Abstract

A rapid microwave-polyol technique is developed to grow bare-surface sub-10-nm lead sulfide (PbS) colloidal nanocrystals (NCs) of uniform size. Growth involves three distinct dynamical stages. PbS NCs homogeneously nucleate and undergo a fast growth process that spontaneously aggregates them into a continuous microstructure of PbS. Next, the interaction of low-power microwave irradiation with the NCs’ dipole moments along different crystallographic axes leads to the development of strain at the NCs’ grain boundaries, which ultimately causes dissociation of the aggregated microstructures into individual uniform-sized PbS NCs.

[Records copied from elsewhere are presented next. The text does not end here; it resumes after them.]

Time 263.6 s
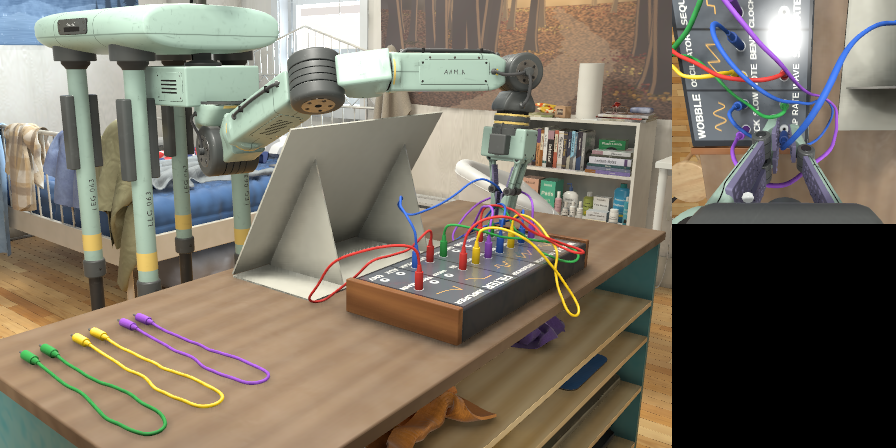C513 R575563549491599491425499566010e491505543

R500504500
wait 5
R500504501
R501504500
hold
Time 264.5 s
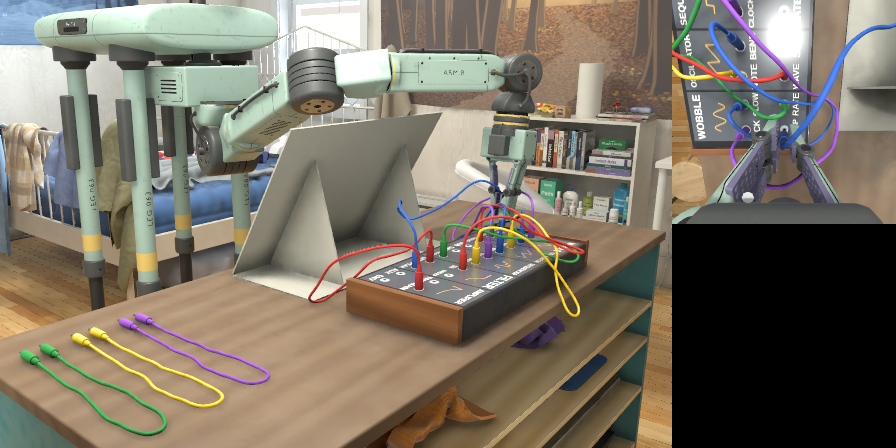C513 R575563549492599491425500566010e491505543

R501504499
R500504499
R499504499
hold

The most distinctive feature of this growth technique is the bare nature and uniform size of the NCs produced. This gives the freedom to fabricate a highly packed NC thin film, which is essential for enhanced charge-transport properties. It simultaneously also precludes the need of undergoing a detrimental solid-state ligand-exchange process, which is indispensably required for casting thin films from conventional counterpart long-aliphatic-ligand-capped NCs. To realize the photosensitivity and charge-transport nature of these microwave-synthesized NCs, we fabricated a lateral heterojunction photoconductor and a phototransistor that work on the principal of electron transfer to the metal oxide layer. The photoconductor exhibits prominent multispectral photosensitivity in the visible region, demonstrating high external quantum efficiency and detectivity of 7.42 × 102% and 1.07 × 1011 jones, respectively. Further, it also shows superior photocurrent generation with respect to the conventional hot-injection-method-synthesized PbS NC-based photoconductor, indicating more efficient inter-NC charge transport in its NC thin film. The unencapsulated photoconductor exhibits a long air-storage lifetime, which reflects air stability of the device and PbS NCs. In addition to the photoconductor, the metal oxide/PbS heterojunction phototransistor also shows superior photosensitivity with a responsivity and a response time of 3 × 10–2A/W and 2.2 s, respectively.